The NFL season may have come to end, but analytics for associations is like a year-round sport! All industries are recognizing the value analytics in optimal decision-making, and professional sports is no different.

The goal of a team in an NFL game is simple – score more points than your opponent. This can be translated into the statistical concept of maximizing the expected value of outcomes, meaning a team should make decisions throughout the game that result in scoring more points relative to their opponent.

The New York Times has a great article about a “4th Down Bot” that uses analytics to predict the optimal decision when facing a 4th down situation among punting, attempting a field goal, or going for a first down.  We’re not suggesting that you turn your association over to bots, but we’ll about decisions that maximize your chance of achieving your goals!

The application essentially uses historical data to predict the net points for different situations and accompanying decisions. For example, this chart depicts the expected points for different yard lines of the field for 1st and 10 situations.

Expected points graph

The Bot, like other analysis performed over the years, concluded that teams clearly are conservative and should go for 1st downs far more often.  This chart summarizes the results as shown by the much larger shaded area for “Punt” in the “What NFL Coaches Do Most Often” column.

two graphs

We can approach this Bot and the analysis, conclusion, and visualizations just like we would any analytics of an association.

Conduct a Quick Review

We need to understand the overall data prior to drawing conclusions. What should we think about as part of an initial mental review?

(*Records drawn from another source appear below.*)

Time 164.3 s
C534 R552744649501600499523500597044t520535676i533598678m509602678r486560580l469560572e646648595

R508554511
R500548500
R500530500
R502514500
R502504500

  • The granularity of the data should be at the level needed for analysis. The data labeled based on yard.  Decisions for short yardage situations are impacted by feet, or even less.  If more granular data is not available, you might want to collect it in the future.
  • The timeframe represented by the data should consider key changes. Rule changes implemented over the years, such as the starting point after a missed field goal and the introduction of the two-point conversion, influence decisions.  A similar example is changes in membership models and pricing over time.
  • The volume of data should be adequate to draw reasonable conclusions. The frequency of situations can be very different.  More about this later.

Think About Potential Issues

There are always other considerations that don’t directly show up in the data. What else do we need to think about?

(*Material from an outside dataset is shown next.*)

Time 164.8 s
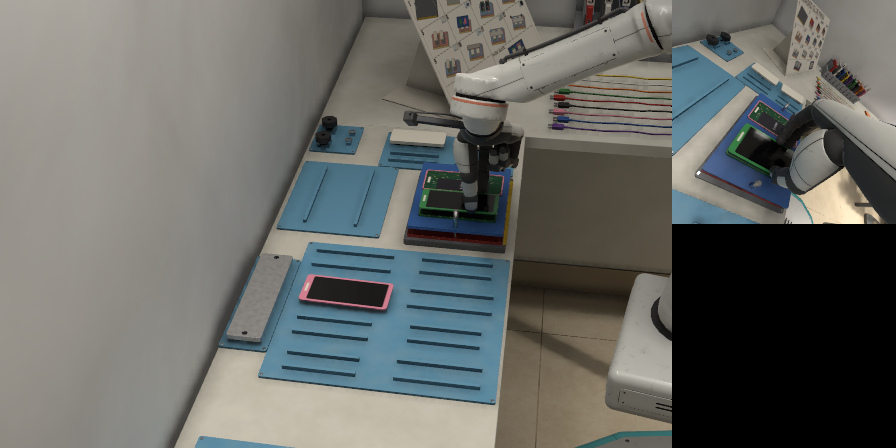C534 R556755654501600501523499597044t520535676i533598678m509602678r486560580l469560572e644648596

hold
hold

  • The author of the Bot described several considerations. Examples include weather conditions, team skills, and desperation near the end of games.  You should also describe any potential limitations in your data.  A data-driven culture helps acceptance of data that is imperfect, yet still valuable.
  • You might discover unexpected external forces that impact your data and analysis. You should evaluate decisions guided by the data when these arise.

Consider Visual Display

We can’t help but to immediately think of alternatives when we encounter a visualization. How could we expand on this visualization?

  • A visualization focused on differences between the optimal and actual decisions for difference situations, such as bars above and below an axis might be compelling.
  • The volume of data available for difference scenarios could be depicted by color intensity or similar indicators.
  • Close alignment of field position and yards-to-go comparison could provide more focused analysis.

Consider an overall analytic workflow with interactivity, exploration, and drill-down capabilities using tools such as Power BI and Tableau enhance any visual analysis.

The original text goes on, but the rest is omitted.